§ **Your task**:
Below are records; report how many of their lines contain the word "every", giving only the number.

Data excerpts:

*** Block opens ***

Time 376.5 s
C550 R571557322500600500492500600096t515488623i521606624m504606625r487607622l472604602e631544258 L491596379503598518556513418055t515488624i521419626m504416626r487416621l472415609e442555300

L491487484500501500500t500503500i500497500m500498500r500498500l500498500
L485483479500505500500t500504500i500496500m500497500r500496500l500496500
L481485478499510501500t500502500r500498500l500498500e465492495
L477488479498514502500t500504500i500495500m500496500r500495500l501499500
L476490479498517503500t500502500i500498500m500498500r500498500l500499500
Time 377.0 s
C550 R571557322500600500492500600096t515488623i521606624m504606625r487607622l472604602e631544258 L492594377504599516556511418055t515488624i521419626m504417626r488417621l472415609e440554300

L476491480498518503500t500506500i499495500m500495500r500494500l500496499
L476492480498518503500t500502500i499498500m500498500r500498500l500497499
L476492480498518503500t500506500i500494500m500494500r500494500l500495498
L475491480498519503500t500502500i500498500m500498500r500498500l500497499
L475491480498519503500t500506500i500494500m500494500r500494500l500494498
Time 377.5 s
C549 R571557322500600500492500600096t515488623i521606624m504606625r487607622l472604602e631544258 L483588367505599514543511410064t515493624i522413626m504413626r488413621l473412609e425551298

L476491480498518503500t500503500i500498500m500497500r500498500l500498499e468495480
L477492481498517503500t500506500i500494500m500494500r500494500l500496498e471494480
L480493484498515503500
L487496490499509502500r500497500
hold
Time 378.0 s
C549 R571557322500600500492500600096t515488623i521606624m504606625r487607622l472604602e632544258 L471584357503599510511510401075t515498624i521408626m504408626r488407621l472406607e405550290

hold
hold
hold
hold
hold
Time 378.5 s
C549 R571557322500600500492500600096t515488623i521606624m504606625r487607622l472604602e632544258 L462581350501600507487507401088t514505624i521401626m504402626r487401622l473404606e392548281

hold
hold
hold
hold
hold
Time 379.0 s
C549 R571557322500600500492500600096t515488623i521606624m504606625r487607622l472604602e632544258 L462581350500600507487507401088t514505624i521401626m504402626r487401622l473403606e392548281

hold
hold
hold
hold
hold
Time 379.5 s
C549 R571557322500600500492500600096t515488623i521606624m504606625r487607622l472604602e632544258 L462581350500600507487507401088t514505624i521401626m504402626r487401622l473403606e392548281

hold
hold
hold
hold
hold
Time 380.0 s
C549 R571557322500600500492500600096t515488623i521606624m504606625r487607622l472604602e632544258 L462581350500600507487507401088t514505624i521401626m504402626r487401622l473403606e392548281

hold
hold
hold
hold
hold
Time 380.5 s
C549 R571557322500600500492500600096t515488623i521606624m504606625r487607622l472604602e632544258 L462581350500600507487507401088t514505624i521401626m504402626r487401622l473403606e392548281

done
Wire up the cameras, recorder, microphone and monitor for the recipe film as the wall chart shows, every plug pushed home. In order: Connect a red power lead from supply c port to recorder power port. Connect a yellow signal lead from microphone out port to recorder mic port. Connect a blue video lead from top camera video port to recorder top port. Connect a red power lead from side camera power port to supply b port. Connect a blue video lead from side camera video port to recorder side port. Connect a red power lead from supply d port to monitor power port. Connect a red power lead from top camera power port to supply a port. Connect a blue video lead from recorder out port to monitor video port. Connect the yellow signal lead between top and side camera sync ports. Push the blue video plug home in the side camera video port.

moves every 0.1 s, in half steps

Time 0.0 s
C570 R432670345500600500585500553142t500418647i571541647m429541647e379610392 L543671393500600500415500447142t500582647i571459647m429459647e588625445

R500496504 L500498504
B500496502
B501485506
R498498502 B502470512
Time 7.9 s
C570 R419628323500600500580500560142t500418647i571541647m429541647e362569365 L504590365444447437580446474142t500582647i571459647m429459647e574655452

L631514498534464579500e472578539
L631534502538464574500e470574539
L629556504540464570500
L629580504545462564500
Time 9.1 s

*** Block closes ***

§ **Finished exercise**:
2